Nov 11, 2016
Lopata Hall, Room 101
Privacy, Information and Generalization in Adaptive Data Analysis
Computer Science and Engineering
Consider an agency holding a large database of sensitive personal information – medical records, census survey answers, web search records, or genetic data, for example. The agency would like to discover and publicly release global characteristics of the data (i.e. to inform policy or business decisions) while protecting the privacy of individuals' records.
I will begin by discussing what makes this problem difficult, and exhibit some of the nontrivial issues that plague simple attempts at anonymization and aggregation. Motivated by this, I will present differential privacy, a rigorous definition of privacy in statistical databases that has received significant attention.

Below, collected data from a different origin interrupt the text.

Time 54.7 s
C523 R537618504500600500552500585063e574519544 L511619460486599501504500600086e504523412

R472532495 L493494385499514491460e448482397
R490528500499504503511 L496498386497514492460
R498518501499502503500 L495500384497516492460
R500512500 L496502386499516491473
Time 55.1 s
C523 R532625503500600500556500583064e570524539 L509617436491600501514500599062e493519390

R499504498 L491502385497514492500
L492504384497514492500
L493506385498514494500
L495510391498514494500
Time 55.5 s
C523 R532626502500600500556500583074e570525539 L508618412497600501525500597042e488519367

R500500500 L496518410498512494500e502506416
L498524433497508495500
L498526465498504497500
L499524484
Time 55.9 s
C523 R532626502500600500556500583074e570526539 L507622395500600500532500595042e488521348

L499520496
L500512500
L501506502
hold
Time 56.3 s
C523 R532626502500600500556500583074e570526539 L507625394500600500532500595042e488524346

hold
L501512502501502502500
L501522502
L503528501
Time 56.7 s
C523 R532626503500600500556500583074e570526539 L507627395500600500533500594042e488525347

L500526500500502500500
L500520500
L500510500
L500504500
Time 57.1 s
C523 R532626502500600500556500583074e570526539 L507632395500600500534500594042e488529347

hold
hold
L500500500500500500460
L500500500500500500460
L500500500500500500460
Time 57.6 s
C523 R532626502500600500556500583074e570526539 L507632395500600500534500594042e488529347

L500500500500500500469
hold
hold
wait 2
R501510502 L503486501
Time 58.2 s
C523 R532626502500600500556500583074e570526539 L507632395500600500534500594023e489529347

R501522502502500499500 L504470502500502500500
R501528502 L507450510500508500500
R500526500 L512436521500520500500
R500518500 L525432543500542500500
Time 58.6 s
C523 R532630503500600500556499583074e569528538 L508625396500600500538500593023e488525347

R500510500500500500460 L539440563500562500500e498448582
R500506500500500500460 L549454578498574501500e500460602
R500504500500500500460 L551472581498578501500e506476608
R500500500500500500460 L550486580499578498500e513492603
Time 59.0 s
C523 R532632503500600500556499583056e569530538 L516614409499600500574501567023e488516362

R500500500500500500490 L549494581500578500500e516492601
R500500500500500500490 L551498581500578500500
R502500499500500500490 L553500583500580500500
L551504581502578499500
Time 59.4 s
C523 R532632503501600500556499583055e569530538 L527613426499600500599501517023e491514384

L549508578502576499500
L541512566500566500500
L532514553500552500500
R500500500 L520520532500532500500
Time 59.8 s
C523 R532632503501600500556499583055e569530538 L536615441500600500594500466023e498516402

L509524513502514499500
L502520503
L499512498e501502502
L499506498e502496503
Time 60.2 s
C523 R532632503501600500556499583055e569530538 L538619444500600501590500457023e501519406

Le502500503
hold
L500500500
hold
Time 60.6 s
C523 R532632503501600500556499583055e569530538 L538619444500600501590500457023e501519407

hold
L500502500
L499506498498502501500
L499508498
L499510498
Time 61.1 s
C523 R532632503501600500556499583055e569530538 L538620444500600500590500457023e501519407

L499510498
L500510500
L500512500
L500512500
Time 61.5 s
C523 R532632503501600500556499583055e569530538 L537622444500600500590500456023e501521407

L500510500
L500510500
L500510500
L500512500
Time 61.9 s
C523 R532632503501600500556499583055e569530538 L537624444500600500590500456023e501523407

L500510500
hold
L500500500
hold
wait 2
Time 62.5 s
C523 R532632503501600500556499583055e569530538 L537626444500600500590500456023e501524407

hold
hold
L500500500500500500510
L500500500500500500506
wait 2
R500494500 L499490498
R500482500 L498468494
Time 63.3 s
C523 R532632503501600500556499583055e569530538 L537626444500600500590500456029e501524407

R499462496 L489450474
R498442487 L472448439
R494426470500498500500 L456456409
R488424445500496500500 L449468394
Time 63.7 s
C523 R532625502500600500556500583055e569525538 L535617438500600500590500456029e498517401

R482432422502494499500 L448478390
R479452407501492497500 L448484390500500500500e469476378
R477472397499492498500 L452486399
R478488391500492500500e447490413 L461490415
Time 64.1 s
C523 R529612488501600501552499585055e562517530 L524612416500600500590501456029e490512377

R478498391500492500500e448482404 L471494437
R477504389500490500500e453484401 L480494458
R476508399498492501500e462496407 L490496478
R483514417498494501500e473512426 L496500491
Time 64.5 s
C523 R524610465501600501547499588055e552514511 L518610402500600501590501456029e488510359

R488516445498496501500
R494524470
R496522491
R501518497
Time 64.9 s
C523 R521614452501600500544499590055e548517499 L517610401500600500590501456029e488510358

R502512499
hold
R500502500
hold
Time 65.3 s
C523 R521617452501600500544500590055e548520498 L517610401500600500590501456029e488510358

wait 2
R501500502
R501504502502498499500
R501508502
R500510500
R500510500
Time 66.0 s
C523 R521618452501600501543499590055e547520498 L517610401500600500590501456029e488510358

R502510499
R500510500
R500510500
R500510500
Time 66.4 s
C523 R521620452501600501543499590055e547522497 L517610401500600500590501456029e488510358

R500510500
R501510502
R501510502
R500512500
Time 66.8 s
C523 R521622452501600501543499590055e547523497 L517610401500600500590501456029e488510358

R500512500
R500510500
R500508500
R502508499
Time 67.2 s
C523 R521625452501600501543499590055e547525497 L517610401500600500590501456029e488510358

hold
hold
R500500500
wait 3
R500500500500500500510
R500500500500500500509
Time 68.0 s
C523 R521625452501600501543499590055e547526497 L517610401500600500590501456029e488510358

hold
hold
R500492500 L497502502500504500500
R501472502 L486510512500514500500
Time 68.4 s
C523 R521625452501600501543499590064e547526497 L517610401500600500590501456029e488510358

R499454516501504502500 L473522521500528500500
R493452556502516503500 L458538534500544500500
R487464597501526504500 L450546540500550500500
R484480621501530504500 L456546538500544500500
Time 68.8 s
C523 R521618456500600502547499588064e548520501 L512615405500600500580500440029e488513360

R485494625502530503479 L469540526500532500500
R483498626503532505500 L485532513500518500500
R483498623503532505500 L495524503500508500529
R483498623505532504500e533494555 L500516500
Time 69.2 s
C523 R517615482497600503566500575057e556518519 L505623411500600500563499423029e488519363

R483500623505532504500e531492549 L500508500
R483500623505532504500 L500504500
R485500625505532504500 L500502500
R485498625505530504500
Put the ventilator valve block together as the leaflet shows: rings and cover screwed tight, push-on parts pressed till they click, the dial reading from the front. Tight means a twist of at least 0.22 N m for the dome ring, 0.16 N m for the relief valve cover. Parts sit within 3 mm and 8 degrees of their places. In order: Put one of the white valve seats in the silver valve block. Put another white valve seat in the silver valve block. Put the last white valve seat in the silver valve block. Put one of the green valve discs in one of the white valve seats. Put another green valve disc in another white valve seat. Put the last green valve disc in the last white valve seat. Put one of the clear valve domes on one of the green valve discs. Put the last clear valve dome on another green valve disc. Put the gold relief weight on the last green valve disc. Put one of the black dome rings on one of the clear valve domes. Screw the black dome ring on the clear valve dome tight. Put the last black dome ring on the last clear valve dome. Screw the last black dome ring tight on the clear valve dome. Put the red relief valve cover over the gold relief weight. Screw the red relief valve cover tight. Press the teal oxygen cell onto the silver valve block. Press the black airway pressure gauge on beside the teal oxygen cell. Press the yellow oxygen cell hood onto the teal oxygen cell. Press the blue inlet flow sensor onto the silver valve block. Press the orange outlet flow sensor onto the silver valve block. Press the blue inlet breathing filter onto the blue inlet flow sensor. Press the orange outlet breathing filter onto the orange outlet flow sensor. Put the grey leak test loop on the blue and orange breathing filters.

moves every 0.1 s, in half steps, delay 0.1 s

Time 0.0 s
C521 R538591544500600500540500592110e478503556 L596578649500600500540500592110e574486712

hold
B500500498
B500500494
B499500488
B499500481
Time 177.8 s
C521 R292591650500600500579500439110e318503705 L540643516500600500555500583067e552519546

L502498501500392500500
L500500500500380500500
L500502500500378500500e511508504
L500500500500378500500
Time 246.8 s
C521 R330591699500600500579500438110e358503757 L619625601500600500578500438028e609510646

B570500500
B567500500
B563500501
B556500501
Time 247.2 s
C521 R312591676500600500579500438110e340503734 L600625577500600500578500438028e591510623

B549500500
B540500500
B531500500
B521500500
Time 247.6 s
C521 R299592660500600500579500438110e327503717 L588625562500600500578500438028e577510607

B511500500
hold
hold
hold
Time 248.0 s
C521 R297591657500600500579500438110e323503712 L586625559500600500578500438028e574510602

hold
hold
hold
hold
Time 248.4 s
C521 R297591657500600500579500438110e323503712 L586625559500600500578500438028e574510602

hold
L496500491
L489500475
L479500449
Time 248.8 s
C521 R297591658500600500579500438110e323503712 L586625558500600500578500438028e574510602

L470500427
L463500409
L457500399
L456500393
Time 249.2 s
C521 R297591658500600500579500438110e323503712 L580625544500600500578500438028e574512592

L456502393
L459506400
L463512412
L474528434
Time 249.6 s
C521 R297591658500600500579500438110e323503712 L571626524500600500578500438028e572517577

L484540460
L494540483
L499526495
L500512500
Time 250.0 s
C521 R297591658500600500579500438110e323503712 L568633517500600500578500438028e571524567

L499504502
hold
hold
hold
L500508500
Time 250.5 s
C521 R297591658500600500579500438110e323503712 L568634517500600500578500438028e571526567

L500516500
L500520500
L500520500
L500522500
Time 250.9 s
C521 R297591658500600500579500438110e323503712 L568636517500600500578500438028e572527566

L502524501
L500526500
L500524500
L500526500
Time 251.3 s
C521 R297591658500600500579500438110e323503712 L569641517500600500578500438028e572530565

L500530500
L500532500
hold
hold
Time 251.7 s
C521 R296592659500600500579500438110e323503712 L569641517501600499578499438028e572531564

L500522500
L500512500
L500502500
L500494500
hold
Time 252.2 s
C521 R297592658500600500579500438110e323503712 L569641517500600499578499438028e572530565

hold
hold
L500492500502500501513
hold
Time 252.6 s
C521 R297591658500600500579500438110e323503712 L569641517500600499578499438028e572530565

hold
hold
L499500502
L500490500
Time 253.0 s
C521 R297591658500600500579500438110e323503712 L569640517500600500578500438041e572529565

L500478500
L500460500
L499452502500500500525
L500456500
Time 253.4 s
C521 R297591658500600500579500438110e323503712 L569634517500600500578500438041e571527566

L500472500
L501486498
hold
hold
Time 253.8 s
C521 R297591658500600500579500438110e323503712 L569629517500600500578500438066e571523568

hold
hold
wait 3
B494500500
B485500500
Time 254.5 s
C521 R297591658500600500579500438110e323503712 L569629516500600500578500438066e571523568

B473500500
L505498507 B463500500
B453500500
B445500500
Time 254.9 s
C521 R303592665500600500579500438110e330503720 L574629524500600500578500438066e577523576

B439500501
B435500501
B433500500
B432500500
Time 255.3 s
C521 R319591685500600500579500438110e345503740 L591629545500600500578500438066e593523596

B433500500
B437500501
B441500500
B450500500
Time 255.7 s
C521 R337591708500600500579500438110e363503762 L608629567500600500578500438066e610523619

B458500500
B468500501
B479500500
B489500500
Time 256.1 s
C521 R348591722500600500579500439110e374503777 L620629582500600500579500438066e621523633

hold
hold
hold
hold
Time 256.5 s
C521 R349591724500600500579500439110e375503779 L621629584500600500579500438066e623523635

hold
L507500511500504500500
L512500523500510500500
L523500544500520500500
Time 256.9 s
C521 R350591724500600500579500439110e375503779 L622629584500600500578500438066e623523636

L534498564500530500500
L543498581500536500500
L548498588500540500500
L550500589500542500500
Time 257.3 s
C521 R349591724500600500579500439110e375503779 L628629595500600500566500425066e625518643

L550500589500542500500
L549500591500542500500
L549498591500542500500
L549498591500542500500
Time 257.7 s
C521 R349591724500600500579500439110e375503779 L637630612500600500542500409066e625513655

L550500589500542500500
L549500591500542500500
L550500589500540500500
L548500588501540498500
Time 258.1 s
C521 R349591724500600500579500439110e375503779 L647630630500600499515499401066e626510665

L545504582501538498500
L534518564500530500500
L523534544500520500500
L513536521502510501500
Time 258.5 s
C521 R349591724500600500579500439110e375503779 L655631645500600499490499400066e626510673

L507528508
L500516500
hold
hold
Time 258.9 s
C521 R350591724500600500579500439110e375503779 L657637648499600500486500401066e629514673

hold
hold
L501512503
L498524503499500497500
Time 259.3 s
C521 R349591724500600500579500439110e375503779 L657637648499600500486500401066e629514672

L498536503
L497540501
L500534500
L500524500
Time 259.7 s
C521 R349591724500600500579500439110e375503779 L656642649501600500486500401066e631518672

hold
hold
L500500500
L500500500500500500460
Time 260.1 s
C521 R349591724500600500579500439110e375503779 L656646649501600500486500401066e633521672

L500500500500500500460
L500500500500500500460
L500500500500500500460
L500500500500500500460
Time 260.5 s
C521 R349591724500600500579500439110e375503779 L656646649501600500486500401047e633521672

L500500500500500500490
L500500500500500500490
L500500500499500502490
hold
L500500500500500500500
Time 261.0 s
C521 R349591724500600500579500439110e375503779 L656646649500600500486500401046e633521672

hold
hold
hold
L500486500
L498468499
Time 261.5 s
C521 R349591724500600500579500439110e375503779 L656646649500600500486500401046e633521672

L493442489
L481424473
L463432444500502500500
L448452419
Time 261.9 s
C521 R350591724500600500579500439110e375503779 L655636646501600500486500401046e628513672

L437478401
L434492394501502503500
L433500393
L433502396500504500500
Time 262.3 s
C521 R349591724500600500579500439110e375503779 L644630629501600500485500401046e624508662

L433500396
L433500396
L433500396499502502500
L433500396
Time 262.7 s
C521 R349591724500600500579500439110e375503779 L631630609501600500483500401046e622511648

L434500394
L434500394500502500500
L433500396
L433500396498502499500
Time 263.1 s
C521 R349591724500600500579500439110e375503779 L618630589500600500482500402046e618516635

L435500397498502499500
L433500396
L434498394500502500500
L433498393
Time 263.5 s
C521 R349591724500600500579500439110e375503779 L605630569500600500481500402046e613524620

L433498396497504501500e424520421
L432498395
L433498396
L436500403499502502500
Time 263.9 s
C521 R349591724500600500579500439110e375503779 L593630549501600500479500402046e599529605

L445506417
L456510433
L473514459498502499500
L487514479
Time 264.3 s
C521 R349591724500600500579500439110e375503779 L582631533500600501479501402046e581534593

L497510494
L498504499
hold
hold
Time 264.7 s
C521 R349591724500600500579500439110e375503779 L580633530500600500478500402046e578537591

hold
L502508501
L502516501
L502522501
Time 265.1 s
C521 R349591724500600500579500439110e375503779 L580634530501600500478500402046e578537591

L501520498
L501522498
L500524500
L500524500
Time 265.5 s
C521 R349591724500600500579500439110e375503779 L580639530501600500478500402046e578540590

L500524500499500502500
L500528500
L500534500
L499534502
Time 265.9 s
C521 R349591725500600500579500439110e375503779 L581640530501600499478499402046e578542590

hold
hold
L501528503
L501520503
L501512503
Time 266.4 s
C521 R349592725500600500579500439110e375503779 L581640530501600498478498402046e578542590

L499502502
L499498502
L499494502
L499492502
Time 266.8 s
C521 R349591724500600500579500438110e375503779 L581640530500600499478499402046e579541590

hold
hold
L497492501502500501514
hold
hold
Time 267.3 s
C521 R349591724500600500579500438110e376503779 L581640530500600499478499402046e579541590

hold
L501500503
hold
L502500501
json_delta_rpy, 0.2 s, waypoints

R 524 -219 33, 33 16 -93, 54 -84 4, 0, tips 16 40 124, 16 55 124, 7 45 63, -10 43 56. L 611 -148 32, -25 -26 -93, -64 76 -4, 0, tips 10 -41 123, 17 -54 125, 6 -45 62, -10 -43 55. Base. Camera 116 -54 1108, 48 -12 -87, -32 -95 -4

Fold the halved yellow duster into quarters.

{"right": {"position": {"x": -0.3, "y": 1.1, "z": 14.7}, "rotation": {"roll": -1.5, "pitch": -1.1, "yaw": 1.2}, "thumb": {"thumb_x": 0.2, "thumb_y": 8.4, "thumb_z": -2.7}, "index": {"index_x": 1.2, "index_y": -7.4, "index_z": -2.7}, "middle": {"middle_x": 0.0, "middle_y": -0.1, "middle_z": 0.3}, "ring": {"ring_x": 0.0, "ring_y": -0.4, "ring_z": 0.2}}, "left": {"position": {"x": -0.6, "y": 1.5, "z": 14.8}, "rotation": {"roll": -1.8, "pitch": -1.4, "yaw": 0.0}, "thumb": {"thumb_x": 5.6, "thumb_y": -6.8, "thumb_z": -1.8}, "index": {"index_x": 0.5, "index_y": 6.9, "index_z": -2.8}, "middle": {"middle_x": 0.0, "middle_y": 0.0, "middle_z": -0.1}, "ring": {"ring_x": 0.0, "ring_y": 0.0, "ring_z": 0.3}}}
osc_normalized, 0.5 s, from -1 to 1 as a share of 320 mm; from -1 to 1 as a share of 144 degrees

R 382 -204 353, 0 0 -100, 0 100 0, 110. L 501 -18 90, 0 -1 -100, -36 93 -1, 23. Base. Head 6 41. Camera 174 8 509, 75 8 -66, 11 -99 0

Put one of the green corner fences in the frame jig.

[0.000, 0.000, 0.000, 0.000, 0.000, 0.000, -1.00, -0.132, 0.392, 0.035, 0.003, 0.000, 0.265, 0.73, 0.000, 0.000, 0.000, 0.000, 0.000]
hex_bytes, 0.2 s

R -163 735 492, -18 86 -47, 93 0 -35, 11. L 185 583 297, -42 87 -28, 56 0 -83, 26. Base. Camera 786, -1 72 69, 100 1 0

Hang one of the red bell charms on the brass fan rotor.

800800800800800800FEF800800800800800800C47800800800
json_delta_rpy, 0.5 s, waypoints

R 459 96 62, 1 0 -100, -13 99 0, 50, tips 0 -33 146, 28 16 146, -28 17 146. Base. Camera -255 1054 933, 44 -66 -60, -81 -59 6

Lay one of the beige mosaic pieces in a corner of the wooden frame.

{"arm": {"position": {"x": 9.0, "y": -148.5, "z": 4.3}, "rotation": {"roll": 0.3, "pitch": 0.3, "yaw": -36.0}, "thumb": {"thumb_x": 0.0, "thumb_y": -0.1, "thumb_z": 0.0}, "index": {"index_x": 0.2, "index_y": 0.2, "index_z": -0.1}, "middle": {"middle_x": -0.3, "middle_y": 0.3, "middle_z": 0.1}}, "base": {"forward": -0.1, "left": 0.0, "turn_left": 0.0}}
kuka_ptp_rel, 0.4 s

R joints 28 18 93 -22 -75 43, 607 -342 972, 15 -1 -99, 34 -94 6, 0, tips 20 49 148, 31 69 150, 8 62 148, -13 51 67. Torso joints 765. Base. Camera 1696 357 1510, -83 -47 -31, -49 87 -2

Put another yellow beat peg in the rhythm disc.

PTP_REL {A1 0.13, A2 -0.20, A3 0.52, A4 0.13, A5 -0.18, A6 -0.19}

In the latter part of the talk, I will explain how differential privacy is connected to a seemingly different problem: "adaptive data analysis", the practice by which insights gathered from data are used to inform further analysis of the same data set. This is increasingly common in scientific research, in which data sets are shared and re-used across multiple studies. Classical statistical theory assumes that the analysis to be run is selected independently of the data. This assumption breaks down when data are re-used; the resulting dependencies can significantly bias the analyses' outcomes. I'll show how the limiting the information revealed about a data set during analysis allows one to control such bias, and why differentially private analyses provide a particularly attractive tool for limiting information.
Adam Smith is a professor of Computer Science and Engineering at Penn State. His research interests lie in data privacy and cryptography, and their connections to machine learning, statistics, information theory, and quantum computing. He received his Ph.D. from MIT in 2004 and has held visiting positions at the Weizmann Institute of Science, UCLA, Boston University and Harvard. In 2009, he received a Presidential Early Career Award for Scientists and Engineers (PECASE). In 2016, he received the Theory of Cryptography Test of Time award, jointly with C. Dwork, F. McSherry and K. Nissim.